Show that every finite group of even order contains an element of order $2$ .

Let $n=n_{1}+\cdots+n_{r}$ be a partition of the positive integer $n$ . Use Lagrange’s theorem to show that $n!$ is divisible by $\prod \nolimits_{i=1}^{r}n_{i}!$ .

Let $N$ be a normal subgroup of $G$ of index $n$ . Show that if $g\in G$ , then $g^{n}\in N$ . Give an example to show that this may be false when the subgroup is not normal.

A group $G$ is said to have finite exponent if there exists an $m>0$ such that $a^{m}=e$ for every $a$ in $G$ ; the smallest such $m$ is then called the exponent of $G$ .

Show that every group of exponent $2$ is commutative.
Show that, for an odd prime $p$ , the group of matrices
$\left\{ \begin{pmatrix} 1 & a & b\\ 0 & 1 & c\\ 0 & 0 & 1 \end{pmatrix} \,\, \middle|\,\, a,b,c\in\mathbb{F}{}_{p}\right\} \nonumber$
has exponent $p$ , but is not commutative.

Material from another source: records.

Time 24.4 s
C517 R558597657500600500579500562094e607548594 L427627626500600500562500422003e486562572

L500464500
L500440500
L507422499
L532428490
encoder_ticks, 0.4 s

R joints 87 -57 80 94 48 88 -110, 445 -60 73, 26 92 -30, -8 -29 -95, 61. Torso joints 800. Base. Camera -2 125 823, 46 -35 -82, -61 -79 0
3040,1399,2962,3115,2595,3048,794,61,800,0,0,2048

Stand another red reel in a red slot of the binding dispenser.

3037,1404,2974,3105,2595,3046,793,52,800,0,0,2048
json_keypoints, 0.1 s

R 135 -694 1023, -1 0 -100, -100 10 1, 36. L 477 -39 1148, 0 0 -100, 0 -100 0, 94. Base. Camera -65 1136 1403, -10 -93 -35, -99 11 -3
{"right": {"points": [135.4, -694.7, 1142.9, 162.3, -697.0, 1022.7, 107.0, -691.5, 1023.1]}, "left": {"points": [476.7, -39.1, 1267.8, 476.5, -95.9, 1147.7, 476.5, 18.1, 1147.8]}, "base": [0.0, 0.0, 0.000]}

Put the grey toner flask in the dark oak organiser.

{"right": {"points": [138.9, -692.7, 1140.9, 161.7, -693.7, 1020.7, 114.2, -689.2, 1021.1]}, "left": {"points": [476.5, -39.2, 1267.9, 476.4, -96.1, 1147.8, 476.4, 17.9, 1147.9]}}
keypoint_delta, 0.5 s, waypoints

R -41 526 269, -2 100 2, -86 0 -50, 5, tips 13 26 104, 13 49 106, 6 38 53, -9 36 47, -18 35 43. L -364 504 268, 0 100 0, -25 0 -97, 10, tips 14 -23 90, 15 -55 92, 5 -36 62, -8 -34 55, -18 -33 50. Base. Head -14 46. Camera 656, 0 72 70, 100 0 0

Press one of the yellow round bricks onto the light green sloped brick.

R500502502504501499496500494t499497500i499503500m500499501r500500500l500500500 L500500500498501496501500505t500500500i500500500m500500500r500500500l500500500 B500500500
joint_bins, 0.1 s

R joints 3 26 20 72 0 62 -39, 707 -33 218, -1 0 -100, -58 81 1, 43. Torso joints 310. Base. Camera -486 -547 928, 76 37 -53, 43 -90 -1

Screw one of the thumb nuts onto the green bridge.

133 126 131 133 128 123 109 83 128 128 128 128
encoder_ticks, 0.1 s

Two subgroups $H$ and $H^{\prime}$ of a group $G$ are said to be commensurable if $H\cap H^{\prime}$ is of finite index in both $H$ and $H^{\prime}$ . Show that commensurability is an equivalence relation on the subgroups of $G$ .

[x4c]Show that a nonempty finite set with an associative binary operation satisfying the cancellation laws is a group.

Let $G$ be a set with an associative binary operation. Show that if left multiplication $x\mapsto ax$ by every element $a$ is bijective and right multiplication by some element is injective, then $G$ is a group. Give an example to show that the second condition is needed.

Show that a commutative monoid $M$ is a submonoid of a commutative group if and only if cancellation holds in $M$ :

$mn=m^{\prime}n\implies m=m^{\prime}. \nonumber$

Hint: The group is constructed from $M$ as $\mathbb{Q}{}$ is constructed from $\mathbb{Z}{}$ .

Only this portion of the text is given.